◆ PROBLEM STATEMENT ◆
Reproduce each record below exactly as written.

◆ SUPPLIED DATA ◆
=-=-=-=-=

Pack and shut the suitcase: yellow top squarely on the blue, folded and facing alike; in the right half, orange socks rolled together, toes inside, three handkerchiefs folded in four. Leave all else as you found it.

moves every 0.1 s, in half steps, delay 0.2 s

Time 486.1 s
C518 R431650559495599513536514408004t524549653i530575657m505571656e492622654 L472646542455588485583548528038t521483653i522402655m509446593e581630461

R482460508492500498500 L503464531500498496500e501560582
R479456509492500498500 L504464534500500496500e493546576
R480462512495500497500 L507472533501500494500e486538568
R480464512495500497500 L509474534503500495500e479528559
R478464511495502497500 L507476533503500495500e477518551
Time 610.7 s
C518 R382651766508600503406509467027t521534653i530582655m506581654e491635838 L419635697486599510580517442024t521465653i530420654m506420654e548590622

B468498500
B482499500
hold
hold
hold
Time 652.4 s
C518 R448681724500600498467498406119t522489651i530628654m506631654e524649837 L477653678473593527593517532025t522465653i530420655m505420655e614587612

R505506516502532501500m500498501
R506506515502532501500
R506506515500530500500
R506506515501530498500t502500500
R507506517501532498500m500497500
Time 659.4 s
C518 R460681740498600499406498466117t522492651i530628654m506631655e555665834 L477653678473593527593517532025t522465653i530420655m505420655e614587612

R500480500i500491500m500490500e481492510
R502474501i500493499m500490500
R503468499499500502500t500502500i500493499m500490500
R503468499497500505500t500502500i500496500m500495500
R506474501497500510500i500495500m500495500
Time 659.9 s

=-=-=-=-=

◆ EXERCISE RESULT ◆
Pack and shut the suitcase: yellow top squarely on the blue, folded and facing alike; in the right half, orange socks rolled together, toes inside, three handkerchiefs folded in four. Leave all else as you found it.

moves every 0.1 s, in half steps, delay 0.2 s

Time 486.1 s
C518 R431650559495599513536514408004t524549653i530575657m505571656e492622654 L472646542455588485583548528038t521483653i522402655m509446593e581630461

R482460508492500498500 L503464531500498496500e501560582
R479456509492500498500 L504464534500500496500e493546576
R480462512495500497500 L507472533501500494500e486538568
R480464512495500497500 L509474534503500495500e479528559
R478464511495502497500 L507476533503500495500e477518551
Time 610.7 s
C518 R382651766508600503406509467027t521534653i530582655m506581654e491635838 L419635697486599510580517442024t521465653i530420654m506420654e548590622

B468498500
B482499500
hold
hold
hold
Time 652.4 s
C518 R448681724500600498467498406119t522489651i530628654m506631654e524649837 L477653678473593527593517532025t522465653i530420655m505420655e614587612

R505506516502532501500m500498501
R506506515502532501500
R506506515500530500500
R506506515501530498500t502500500
R507506517501532498500m500497500
Time 659.4 s
C518 R460681740498600499406498466117t522492651i530628654m506631655e555665834 L477653678473593527593517532025t522465653i530420655m505420655e614587612

R500480500i500491500m500490500e481492510
R502474501i500493499m500490500
R503468499499500502500t500502500i500493499m500490500
R503468499497500505500t500502500i500496500m500495500
R506474501497500510500i500495500m500495500
Time 659.9 s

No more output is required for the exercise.